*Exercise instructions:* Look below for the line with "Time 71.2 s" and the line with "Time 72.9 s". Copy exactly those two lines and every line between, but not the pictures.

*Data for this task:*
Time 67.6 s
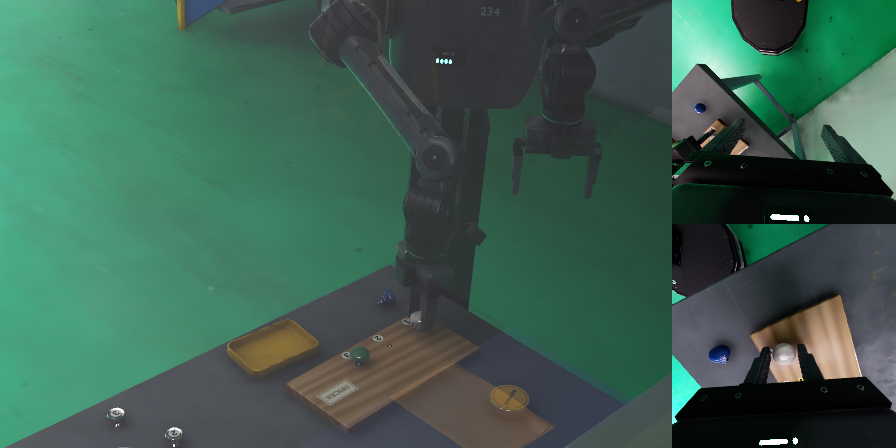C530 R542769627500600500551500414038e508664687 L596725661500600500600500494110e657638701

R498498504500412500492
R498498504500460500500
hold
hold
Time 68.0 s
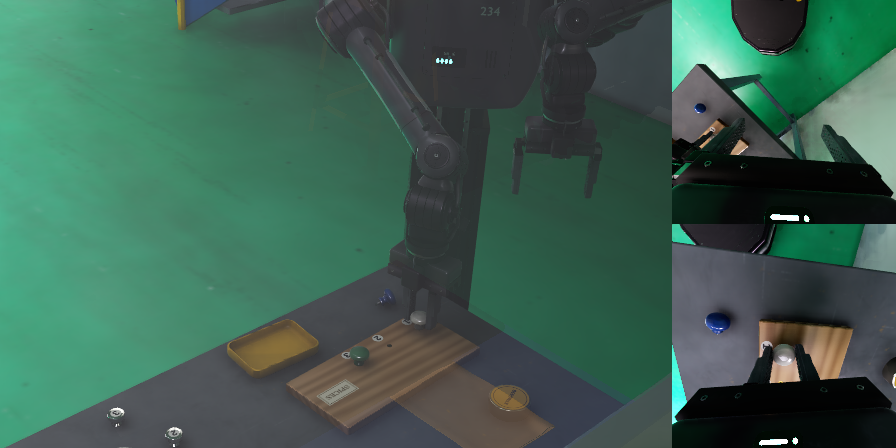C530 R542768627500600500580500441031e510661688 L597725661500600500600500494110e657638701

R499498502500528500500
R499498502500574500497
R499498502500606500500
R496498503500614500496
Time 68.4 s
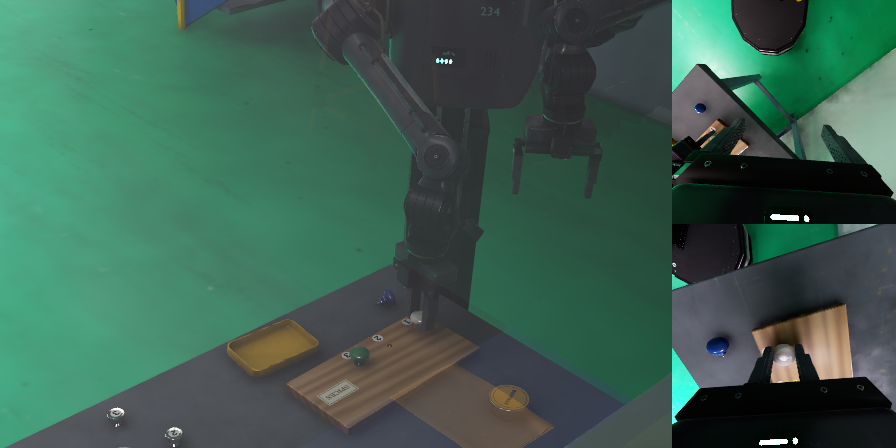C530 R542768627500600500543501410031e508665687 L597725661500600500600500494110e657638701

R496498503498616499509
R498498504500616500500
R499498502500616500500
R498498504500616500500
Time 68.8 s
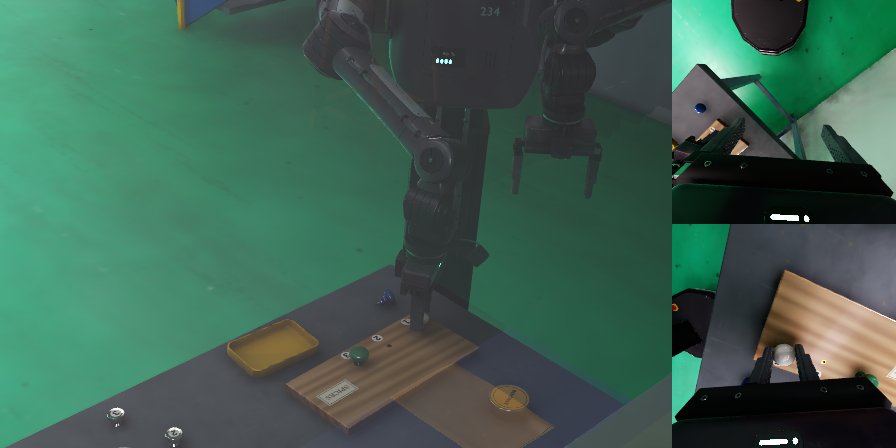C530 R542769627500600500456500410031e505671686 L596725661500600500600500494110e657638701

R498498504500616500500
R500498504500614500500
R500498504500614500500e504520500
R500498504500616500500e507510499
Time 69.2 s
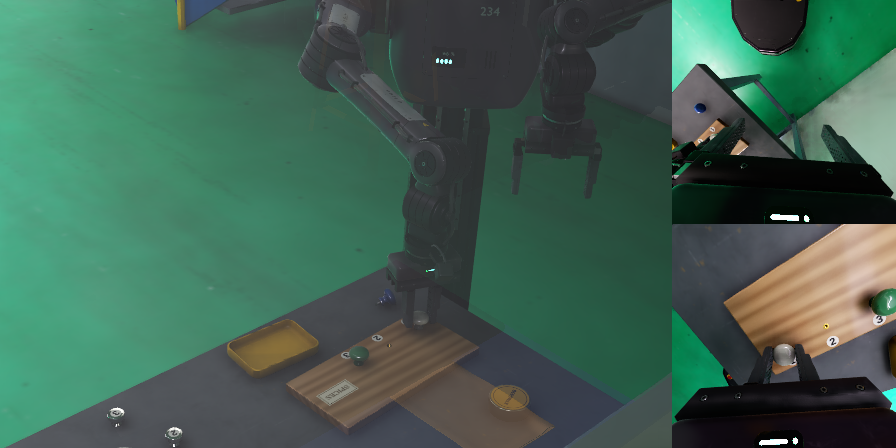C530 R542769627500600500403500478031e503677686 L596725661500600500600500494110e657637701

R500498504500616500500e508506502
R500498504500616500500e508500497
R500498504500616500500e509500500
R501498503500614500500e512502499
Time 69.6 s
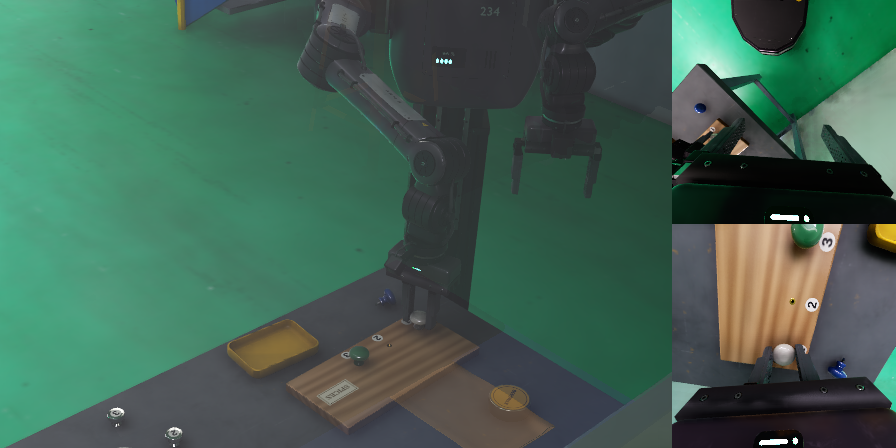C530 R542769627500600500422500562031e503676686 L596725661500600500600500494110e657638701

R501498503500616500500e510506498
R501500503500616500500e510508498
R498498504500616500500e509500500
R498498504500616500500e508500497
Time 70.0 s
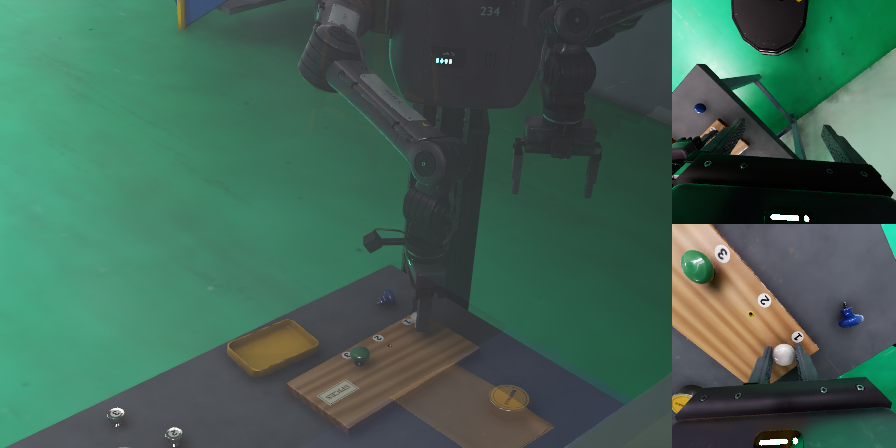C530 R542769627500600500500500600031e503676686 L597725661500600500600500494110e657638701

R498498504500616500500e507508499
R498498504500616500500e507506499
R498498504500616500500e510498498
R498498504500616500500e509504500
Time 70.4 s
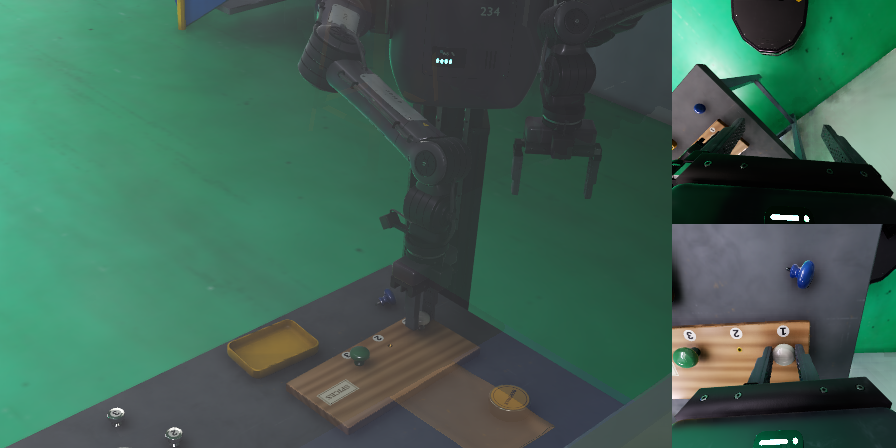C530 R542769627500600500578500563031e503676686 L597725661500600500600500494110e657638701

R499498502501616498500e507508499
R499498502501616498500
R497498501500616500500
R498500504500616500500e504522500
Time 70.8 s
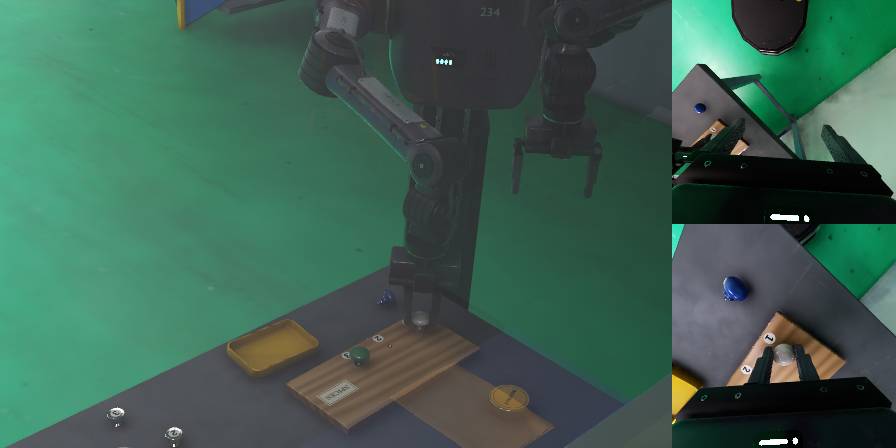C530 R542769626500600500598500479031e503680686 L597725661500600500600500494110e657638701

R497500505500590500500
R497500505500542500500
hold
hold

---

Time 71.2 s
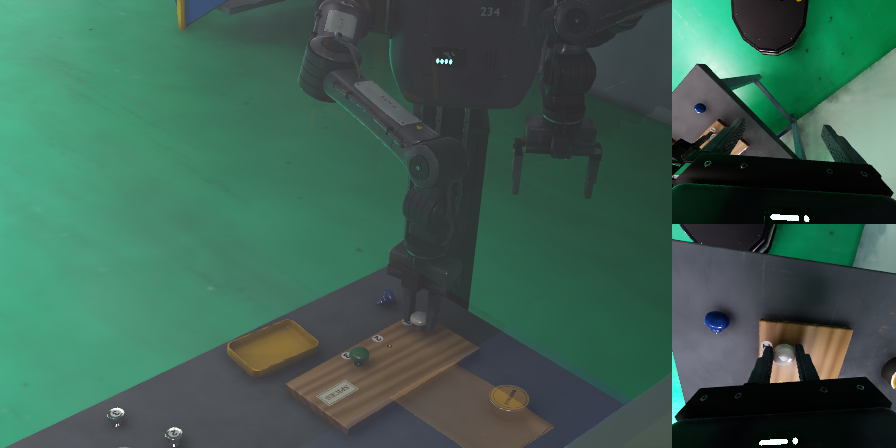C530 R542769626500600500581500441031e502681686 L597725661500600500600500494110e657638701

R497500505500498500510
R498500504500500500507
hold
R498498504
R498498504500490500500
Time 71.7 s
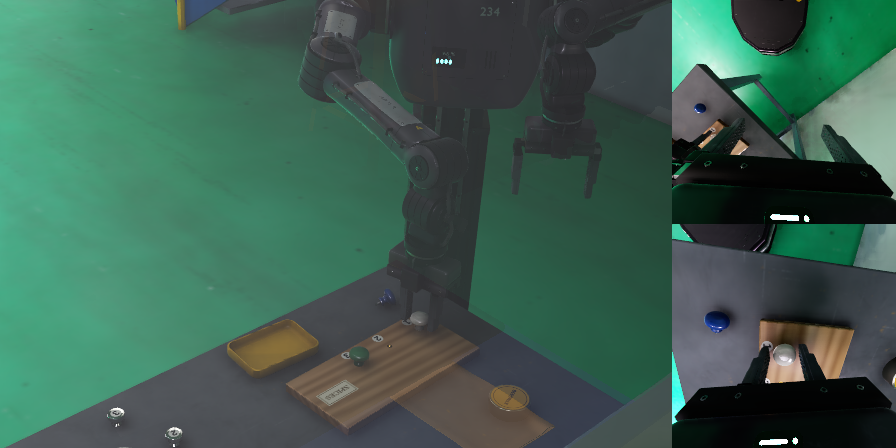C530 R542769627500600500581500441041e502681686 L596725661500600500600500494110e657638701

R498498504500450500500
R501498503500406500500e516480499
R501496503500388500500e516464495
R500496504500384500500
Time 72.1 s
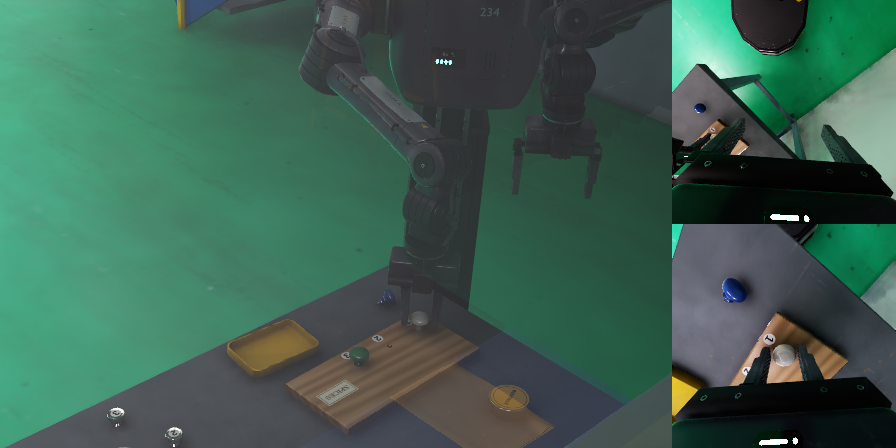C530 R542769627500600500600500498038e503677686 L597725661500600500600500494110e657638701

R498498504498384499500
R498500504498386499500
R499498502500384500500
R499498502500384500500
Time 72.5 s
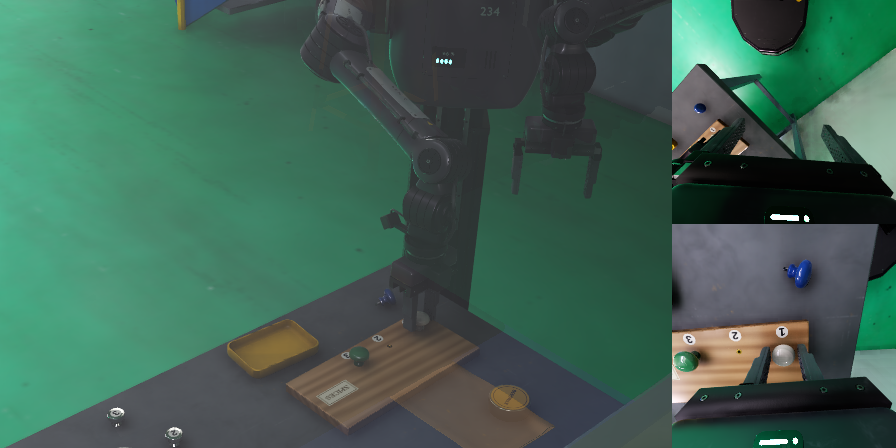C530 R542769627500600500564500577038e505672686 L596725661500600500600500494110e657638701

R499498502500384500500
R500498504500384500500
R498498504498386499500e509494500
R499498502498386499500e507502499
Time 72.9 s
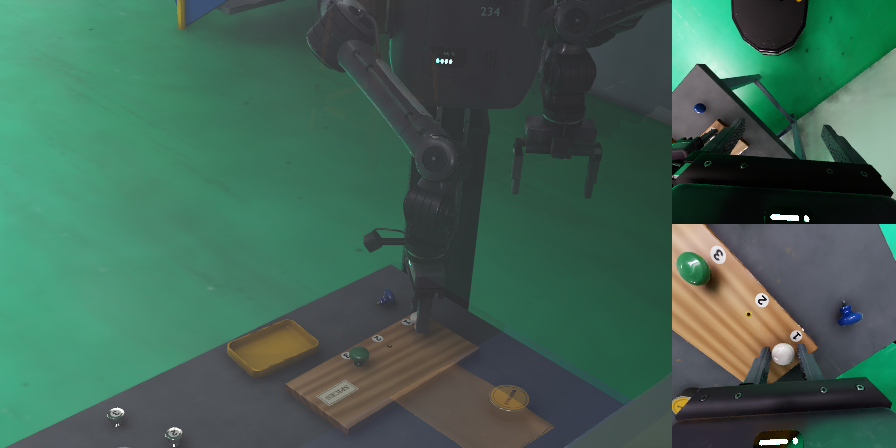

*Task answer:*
Time 71.2 s
C530 R542769626500600500581500441031e502681686 L597725661500600500600500494110e657638701

R497500505500498500510
R498500504500500500507
hold
R498498504
R498498504500490500500
Time 71.7 s
C530 R542769627500600500581500441041e502681686 L596725661500600500600500494110e657638701

R498498504500450500500
R501498503500406500500e516480499
R501496503500388500500e516464495
R500496504500384500500
Time 72.1 s
C530 R542769627500600500600500498038e503677686 L597725661500600500600500494110e657638701

R498498504498384499500
R498500504498386499500
R499498502500384500500
R499498502500384500500
Time 72.5 s
C530 R542769627500600500564500577038e505672686 L596725661500600500600500494110e657638701

R499498502500384500500
R500498504500384500500
R498498504498386499500e509494500
R499498502498386499500e507502499
Time 72.9 s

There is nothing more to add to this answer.